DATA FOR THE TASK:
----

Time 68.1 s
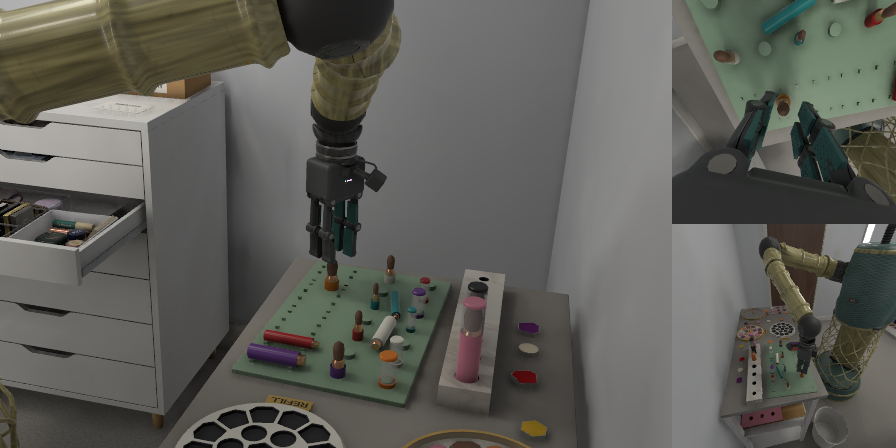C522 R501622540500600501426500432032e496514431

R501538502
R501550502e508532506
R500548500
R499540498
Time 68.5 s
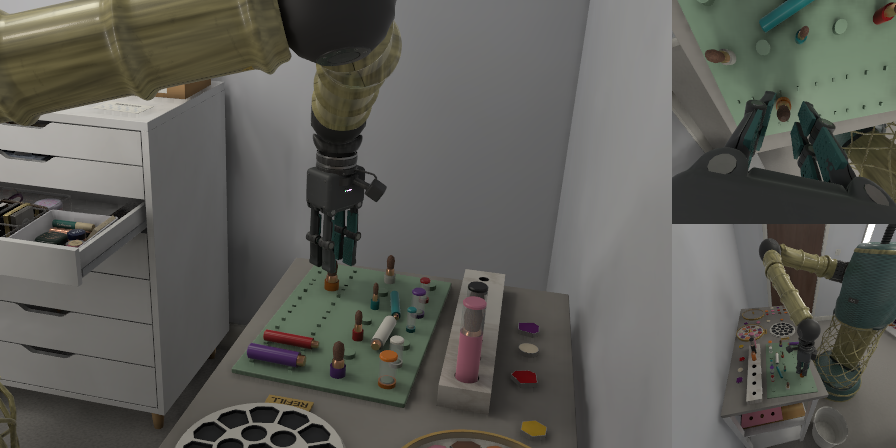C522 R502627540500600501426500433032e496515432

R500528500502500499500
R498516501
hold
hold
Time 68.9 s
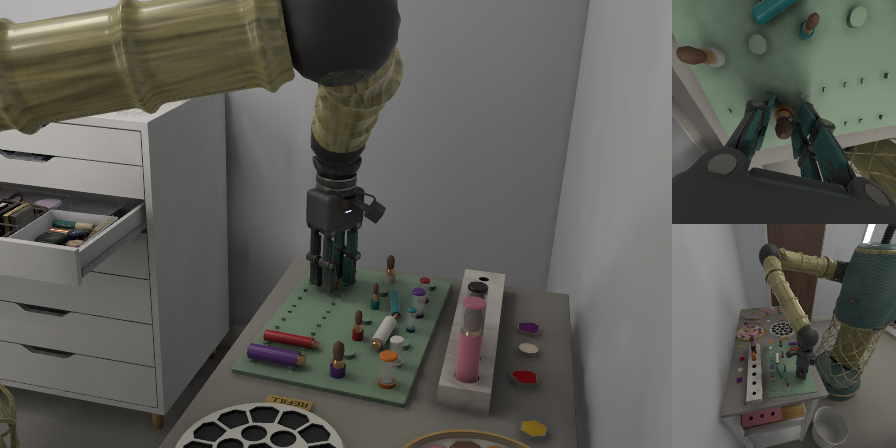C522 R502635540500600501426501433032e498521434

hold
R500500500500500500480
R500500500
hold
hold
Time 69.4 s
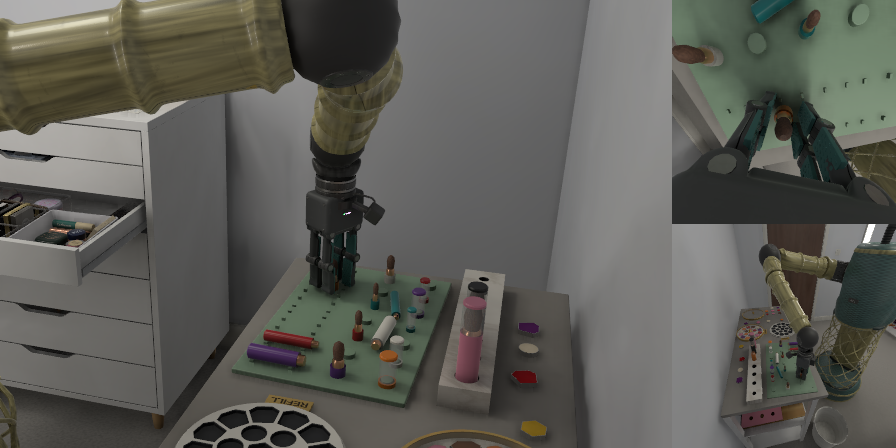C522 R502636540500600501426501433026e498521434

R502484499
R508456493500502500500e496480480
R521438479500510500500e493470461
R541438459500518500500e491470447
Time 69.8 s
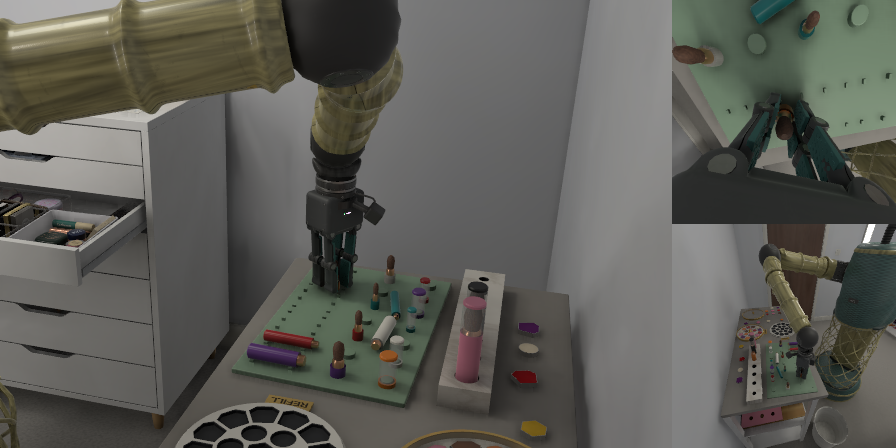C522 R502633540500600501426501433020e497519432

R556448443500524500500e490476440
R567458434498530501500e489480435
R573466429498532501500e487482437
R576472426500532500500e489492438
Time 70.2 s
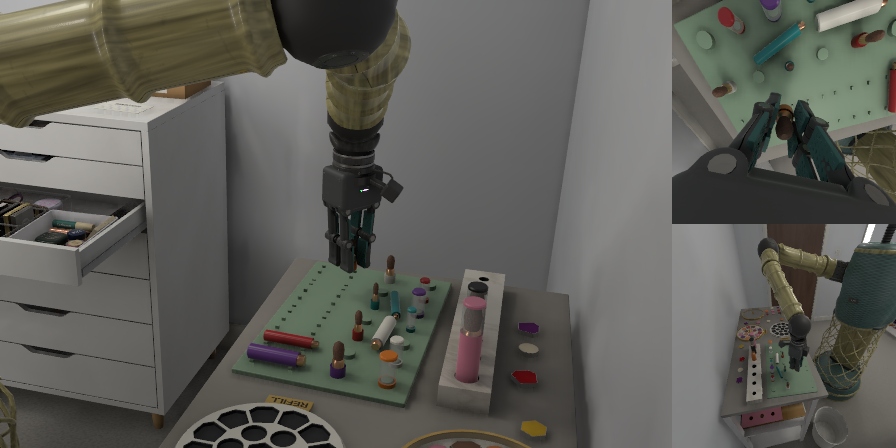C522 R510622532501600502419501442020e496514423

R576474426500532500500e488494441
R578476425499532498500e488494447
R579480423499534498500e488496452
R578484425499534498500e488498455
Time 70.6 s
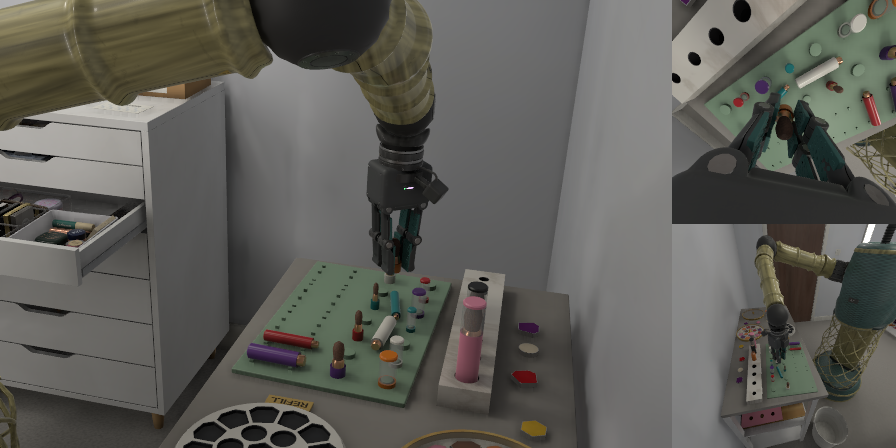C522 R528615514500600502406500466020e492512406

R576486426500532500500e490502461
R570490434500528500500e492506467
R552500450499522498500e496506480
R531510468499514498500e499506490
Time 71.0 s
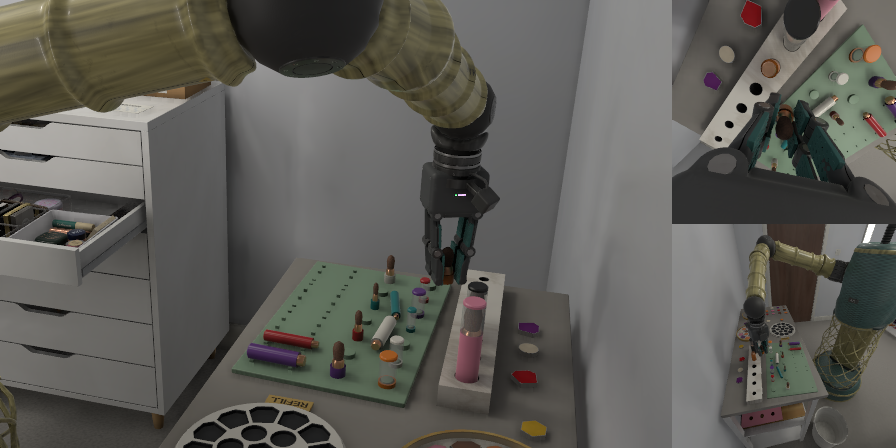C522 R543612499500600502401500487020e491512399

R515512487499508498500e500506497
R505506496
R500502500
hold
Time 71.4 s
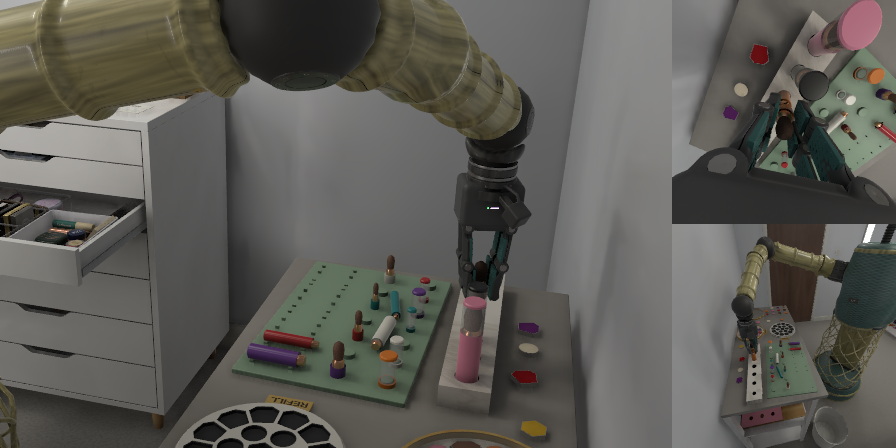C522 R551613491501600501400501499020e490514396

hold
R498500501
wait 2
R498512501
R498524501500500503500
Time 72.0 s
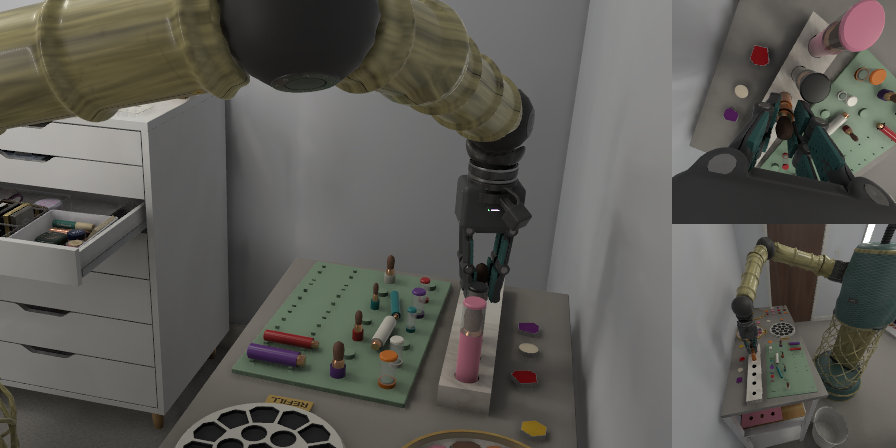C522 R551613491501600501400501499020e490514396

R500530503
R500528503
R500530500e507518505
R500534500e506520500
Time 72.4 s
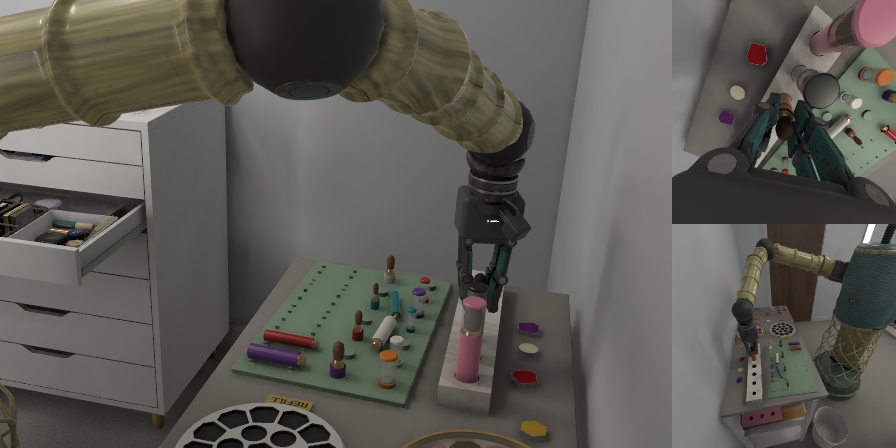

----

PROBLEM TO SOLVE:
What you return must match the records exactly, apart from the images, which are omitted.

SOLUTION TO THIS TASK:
Time 68.1 s
C522 R501622540500600501426500432032e496514431

R501538502
R501550502e508532506
R500548500
R499540498
Time 68.5 s
C522 R502627540500600501426500433032e496515432

R500528500502500499500
R498516501
hold
hold
Time 68.9 s
C522 R502635540500600501426501433032e498521434

hold
R500500500500500500480
R500500500
hold
hold
Time 69.4 s
C522 R502636540500600501426501433026e498521434

R502484499
R508456493500502500500e496480480
R521438479500510500500e493470461
R541438459500518500500e491470447
Time 69.8 s
C522 R502633540500600501426501433020e497519432

R556448443500524500500e490476440
R567458434498530501500e489480435
R573466429498532501500e487482437
R576472426500532500500e489492438
Time 70.2 s
C522 R510622532501600502419501442020e496514423

R576474426500532500500e488494441
R578476425499532498500e488494447
R579480423499534498500e488496452
R578484425499534498500e488498455
Time 70.6 s
C522 R528615514500600502406500466020e492512406

R576486426500532500500e490502461
R570490434500528500500e492506467
R552500450499522498500e496506480
R531510468499514498500e499506490
Time 71.0 s
C522 R543612499500600502401500487020e491512399

R515512487499508498500e500506497
R505506496
R500502500
hold
Time 71.4 s
C522 R551613491501600501400501499020e490514396

hold
R498500501
wait 2
R498512501
R498524501500500503500
Time 72.0 s
C522 R551613491501600501400501499020e490514396

R500530503
R500528503
R500530500e507518505
R500534500e506520500
Time 72.4 s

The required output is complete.